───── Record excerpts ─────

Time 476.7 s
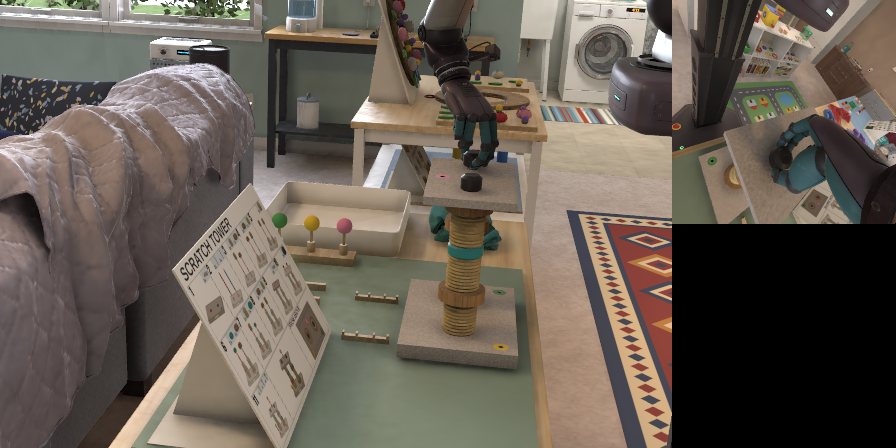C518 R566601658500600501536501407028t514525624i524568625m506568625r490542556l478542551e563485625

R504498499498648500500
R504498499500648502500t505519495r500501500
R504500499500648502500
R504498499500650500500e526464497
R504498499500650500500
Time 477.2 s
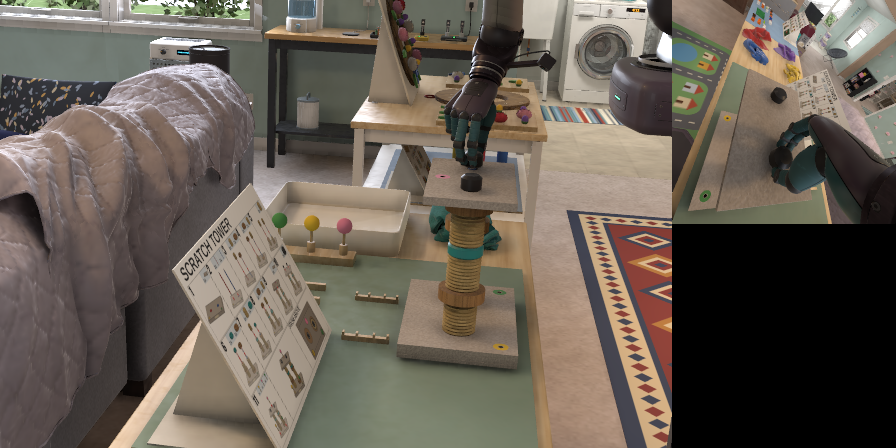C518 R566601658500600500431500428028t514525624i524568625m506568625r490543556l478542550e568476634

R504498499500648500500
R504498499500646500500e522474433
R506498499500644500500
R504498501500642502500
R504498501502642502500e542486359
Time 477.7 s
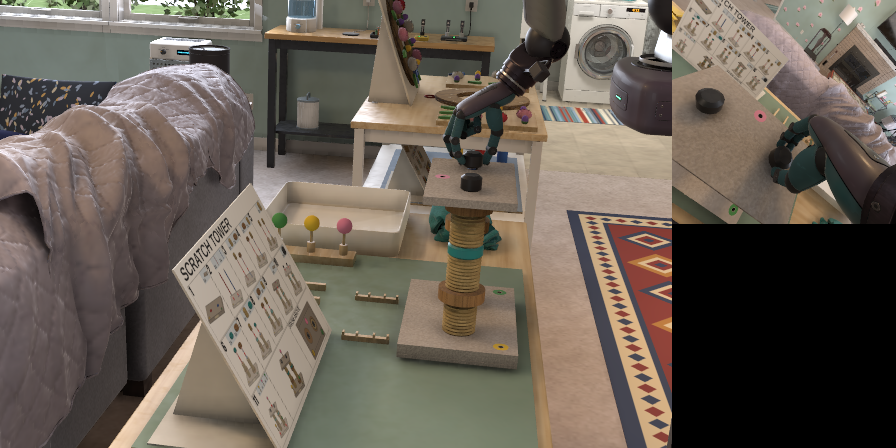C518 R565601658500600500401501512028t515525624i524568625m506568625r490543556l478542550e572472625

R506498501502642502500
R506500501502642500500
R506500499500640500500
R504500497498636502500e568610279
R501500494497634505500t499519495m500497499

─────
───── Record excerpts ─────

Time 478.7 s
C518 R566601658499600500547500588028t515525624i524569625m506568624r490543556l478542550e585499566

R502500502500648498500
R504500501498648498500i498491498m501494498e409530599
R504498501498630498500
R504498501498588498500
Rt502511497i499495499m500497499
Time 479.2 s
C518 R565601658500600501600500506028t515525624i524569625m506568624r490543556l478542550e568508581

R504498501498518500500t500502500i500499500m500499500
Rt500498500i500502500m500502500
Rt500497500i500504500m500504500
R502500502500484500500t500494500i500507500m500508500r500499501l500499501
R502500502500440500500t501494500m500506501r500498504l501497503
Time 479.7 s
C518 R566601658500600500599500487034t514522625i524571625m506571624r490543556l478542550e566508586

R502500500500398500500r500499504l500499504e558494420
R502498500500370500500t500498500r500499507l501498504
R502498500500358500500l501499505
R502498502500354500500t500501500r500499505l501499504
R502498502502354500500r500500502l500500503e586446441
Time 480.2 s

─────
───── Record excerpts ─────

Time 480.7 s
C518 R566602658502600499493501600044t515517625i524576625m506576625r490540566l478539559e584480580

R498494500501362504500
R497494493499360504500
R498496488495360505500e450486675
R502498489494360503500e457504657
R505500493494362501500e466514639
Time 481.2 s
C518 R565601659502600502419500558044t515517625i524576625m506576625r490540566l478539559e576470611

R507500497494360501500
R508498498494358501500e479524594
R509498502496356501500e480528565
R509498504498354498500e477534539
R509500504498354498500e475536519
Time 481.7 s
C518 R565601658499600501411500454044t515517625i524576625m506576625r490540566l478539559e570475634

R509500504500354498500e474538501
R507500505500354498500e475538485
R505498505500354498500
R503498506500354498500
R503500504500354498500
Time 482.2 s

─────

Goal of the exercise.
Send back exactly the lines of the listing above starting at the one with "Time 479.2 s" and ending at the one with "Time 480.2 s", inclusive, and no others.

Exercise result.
Time 479.2 s
C518 R565601658500600501600500506028t515525624i524569625m506568624r490543556l478542550e568508581

R504498501498518500500t500502500i500499500m500499500
Rt500498500i500502500m500502500
Rt500497500i500504500m500504500
R502500502500484500500t500494500i500507500m500508500r500499501l500499501
R502500502500440500500t501494500m500506501r500498504l501497503
Time 479.7 s
C518 R566601658500600500599500487034t514522625i524571625m506571624r490543556l478542550e566508586

R502500500500398500500r500499504l500499504e558494420
R502498500500370500500t500498500r500499507l501498504
R502498500500358500500l501499505
R502498502500354500500t500501500r500499505l501499504
R502498502502354500500r500500502l500500503e586446441
Time 480.2 s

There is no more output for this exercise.